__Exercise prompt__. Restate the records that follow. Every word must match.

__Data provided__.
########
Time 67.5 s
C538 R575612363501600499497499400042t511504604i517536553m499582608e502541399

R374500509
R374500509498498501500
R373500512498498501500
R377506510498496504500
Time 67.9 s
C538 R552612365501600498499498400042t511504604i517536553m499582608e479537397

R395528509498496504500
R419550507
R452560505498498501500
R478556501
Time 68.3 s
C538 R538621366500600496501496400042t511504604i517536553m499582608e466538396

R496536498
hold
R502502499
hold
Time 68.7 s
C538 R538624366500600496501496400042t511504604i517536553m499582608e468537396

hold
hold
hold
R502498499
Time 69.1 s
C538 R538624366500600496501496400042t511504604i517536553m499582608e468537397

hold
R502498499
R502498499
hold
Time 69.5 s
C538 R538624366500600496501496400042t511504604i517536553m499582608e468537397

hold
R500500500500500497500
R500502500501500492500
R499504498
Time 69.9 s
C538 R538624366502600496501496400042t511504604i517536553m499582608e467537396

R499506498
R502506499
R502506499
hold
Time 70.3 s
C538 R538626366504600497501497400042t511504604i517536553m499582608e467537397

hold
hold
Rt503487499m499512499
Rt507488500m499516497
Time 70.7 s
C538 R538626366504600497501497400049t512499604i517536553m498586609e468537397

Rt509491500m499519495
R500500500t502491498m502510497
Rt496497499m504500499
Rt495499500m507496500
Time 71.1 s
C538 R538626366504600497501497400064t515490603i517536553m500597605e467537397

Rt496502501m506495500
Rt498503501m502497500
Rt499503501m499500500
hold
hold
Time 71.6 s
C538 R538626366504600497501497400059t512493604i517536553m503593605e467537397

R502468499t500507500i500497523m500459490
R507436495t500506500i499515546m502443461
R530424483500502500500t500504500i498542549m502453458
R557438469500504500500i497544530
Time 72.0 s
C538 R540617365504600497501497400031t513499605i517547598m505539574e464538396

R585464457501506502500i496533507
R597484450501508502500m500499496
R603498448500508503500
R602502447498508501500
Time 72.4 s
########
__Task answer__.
Time 67.5 s
C538 R575612363501600499497499400042t511504604i517536553m499582608e502541399

R374500509
R374500509498498501500
R373500512498498501500
R377506510498496504500
Time 67.9 s
C538 R552612365501600498499498400042t511504604i517536553m499582608e479537397

R395528509498496504500
R419550507
R452560505498498501500
R478556501
Time 68.3 s
C538 R538621366500600496501496400042t511504604i517536553m499582608e466538396

R496536498
hold
R502502499
hold
Time 68.7 s
C538 R538624366500600496501496400042t511504604i517536553m499582608e468537396

hold
hold
hold
R502498499
Time 69.1 s
C538 R538624366500600496501496400042t511504604i517536553m499582608e468537397

hold
R502498499
R502498499
hold
Time 69.5 s
C538 R538624366500600496501496400042t511504604i517536553m499582608e468537397

hold
R500500500500500497500
R500502500501500492500
R499504498
Time 69.9 s
C538 R538624366502600496501496400042t511504604i517536553m499582608e467537396

R499506498
R502506499
R502506499
hold
Time 70.3 s
C538 R538626366504600497501497400042t511504604i517536553m499582608e467537397

hold
hold
Rt503487499m499512499
Rt507488500m499516497
Time 70.7 s
C538 R538626366504600497501497400049t512499604i517536553m498586609e468537397

Rt509491500m499519495
R500500500t502491498m502510497
Rt496497499m504500499
Rt495499500m507496500
Time 71.1 s
C538 R538626366504600497501497400064t515490603i517536553m500597605e467537397

Rt496502501m506495500
Rt498503501m502497500
Rt499503501m499500500
hold
hold
Time 71.6 s
C538 R538626366504600497501497400059t512493604i517536553m503593605e467537397

R502468499t500507500i500497523m500459490
R507436495t500506500i499515546m502443461
R530424483500502500500t500504500i498542549m502453458
R557438469500504500500i497544530
Time 72.0 s
C538 R540617365504600497501497400031t513499605i517547598m505539574e464538396

R585464457501506502500i496533507
R597484450501508502500m500499496
R603498448500508503500
R602502447498508501500
Time 72.4 s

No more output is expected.